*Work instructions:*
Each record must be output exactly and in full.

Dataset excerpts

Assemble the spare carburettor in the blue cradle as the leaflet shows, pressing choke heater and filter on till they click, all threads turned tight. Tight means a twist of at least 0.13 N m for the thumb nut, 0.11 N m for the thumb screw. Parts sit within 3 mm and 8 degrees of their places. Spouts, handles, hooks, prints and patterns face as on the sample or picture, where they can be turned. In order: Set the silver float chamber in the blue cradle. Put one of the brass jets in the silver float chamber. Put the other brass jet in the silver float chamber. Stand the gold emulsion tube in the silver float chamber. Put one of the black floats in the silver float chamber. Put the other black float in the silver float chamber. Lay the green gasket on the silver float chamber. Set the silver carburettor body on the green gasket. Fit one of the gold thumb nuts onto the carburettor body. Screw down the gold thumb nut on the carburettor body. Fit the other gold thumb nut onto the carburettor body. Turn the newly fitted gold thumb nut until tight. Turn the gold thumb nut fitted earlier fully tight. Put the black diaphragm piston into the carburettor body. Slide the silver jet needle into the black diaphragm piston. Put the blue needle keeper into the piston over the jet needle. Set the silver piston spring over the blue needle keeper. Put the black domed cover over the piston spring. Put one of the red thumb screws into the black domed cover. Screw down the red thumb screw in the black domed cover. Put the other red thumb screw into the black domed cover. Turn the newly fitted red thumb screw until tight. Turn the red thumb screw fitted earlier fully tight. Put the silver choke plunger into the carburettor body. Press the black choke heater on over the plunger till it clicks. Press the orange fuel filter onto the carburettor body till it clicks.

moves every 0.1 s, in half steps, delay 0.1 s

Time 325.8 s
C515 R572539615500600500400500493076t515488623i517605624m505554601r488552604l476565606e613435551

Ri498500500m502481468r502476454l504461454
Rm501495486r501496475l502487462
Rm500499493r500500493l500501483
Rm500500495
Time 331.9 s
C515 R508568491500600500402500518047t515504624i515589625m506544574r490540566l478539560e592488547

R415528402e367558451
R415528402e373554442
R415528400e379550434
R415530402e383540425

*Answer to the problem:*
Assemble the spare carburettor in the blue cradle as the leaflet shows, pressing choke heater and filter on till they click, all threads turned tight. Tight means a twist of at least 0.13 N m for the thumb nut, 0.11 N m for the thumb screw. Parts sit within 3 mm and 8 degrees of their places. Spouts, handles, hooks, prints and patterns face as on the sample or picture, where they can be turned. In order: Set the silver float chamber in the blue cradle. Put one of the brass jets in the silver float chamber. Put the other brass jet in the silver float chamber. Stand the gold emulsion tube in the silver float chamber. Put one of the black floats in the silver float chamber. Put the other black float in the silver float chamber. Lay the green gasket on the silver float chamber. Set the silver carburettor body on the green gasket. Fit one of the gold thumb nuts onto the carburettor body. Screw down the gold thumb nut on the carburettor body. Fit the other gold thumb nut onto the carburettor body. Turn the newly fitted gold thumb nut until tight. Turn the gold thumb nut fitted earlier fully tight. Put the black diaphragm piston into the carburettor body. Slide the silver jet needle into the black diaphragm piston. Put the blue needle keeper into the piston over the jet needle. Set the silver piston spring over the blue needle keeper. Put the black domed cover over the piston spring. Put one of the red thumb screws into the black domed cover. Screw down the red thumb screw in the black domed cover. Put the other red thumb screw into the black domed cover. Turn the newly fitted red thumb screw until tight. Turn the red thumb screw fitted earlier fully tight. Put the silver choke plunger into the carburettor body. Press the black choke heater on over the plunger till it clicks. Press the orange fuel filter onto the carburettor body till it clicks.

moves every 0.1 s, in half steps, delay 0.1 s

Time 325.8 s
C515 R572539615500600500400500493076t515488623i517605624m505554601r488552604l476565606e613435551

Ri498500500m502481468r502476454l504461454
Rm501495486r501496475l502487462
Rm500499493r500500493l500501483
Rm500500495
Time 331.9 s
C515 R508568491500600500402500518047t515504624i515589625m506544574r490540566l478539560e592488547

R415528402e367558451
R415528402e373554442
R415528400e379550434
R415530402e383540425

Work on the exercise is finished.